Why isn’t cloud computing more mainstream in genomics?
In the world of drug discovery, privacy and data safety are paramount. While cloud providers have developed protocols to ensure the data is safe, some risks still exist, for example, when moving the data. Therefore, large pharmaceutical companies prefer internal solutions to minimize these risks. Privacy remains the main obstacle for pharmaceutical companies to fully embrace the cloud, while the cost to move operations away from HPCs is no longer a barrier. While risks will always exist to a certain extent, the cloud allows seamless collaboration and reproducibility, both of which are essential for research and drug discovery.
Getting ready for the genomics revolution
It’s no secret that genomics is key to enabling personalized medicine and advancing drug discovery. We are now seeing a genomics revolution where we have an unprecedented amount of data ready to be analyzed.
The challenge now is: are we ready for it? To be analyzed, big data requires massive computation power, effectively becoming an entry barrier for most small organizations. Cloud computing provides an alternative to scale analyses, while at the same time, facilitating reproducibility and collaboration
While the cost and security limitations of cloud computing are preventing companies from fully embracing the cloud, these drawbacks are technical and are expected to be resolved within the next few years.
Many believe that the benefits of the cloud heavily outweigh its limitations. With major tech giants competing to offer the best cloud solutions – a market valued at $340 billion by 2024 – we might be able to expect a drastic reduction in costs. While some privacy concerns may still exist, leading genomics organizations are developing new tools and technologies to protect genomic data.

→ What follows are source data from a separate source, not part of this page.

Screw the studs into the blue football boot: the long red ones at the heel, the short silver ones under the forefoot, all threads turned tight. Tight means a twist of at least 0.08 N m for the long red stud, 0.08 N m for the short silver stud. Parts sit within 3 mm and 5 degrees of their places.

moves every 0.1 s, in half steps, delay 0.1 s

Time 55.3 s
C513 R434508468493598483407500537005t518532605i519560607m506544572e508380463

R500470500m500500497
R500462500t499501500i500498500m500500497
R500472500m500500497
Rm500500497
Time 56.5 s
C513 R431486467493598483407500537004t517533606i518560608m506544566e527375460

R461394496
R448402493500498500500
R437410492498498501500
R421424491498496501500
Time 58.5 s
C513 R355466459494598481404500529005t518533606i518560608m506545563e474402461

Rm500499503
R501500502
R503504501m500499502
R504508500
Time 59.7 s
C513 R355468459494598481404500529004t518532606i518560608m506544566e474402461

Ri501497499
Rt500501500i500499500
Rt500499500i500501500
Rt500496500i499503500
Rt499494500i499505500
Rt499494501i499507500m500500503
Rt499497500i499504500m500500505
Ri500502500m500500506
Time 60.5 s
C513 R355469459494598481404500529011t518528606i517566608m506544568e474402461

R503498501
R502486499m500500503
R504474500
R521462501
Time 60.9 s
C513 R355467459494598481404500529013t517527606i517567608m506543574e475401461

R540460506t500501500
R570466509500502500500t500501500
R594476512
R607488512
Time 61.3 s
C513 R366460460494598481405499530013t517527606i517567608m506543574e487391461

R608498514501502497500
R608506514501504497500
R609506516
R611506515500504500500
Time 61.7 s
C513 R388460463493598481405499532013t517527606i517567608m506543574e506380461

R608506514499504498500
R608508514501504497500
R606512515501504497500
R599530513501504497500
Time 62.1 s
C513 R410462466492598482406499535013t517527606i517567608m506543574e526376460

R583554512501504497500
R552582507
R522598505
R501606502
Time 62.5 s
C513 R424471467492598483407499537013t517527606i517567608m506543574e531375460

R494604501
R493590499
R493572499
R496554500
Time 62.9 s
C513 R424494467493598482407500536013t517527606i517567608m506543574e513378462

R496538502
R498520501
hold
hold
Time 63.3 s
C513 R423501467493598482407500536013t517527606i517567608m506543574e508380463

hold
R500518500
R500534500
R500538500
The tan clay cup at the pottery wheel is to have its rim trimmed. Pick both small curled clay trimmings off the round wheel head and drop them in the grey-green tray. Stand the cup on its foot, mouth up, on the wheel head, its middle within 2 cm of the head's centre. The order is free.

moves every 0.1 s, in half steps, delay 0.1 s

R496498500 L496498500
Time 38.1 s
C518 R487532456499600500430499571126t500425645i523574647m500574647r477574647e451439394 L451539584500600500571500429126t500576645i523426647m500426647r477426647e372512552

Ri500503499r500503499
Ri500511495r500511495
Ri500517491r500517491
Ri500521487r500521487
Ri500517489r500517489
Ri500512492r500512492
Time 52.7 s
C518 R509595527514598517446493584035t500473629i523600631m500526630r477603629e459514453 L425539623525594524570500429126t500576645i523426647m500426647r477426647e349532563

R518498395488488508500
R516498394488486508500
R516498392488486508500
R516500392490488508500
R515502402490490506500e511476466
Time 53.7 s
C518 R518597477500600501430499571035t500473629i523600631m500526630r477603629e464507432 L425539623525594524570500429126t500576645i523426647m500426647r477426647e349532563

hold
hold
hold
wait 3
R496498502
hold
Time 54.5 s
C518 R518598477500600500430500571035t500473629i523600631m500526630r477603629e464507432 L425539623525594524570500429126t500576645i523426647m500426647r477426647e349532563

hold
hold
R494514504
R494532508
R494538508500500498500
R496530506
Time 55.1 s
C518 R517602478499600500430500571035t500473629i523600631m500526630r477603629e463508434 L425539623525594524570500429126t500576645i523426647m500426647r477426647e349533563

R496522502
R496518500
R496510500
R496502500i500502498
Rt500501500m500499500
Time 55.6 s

Taken as a whole, it is likely that the cloud will be increasingly important in accelerating drug discovery and personalized medicine. According to Univa’s Tyreman, it will take around 10–15 years to see the accelerated transition from HPC to cloud, as large organizations are often conservative in embracing novel approaches.
“Distributed big data is the number one overwhelming challenge for life sciences today, the major obstacle impeding progress for precision medicine,” Chatzou Dunford concluded.
“The cloud and associated technologies are already powering intelligent data-driven insights, accelerating research, discovery and novel therapies. I have no doubt we are on the cusp of a genomics revolution.”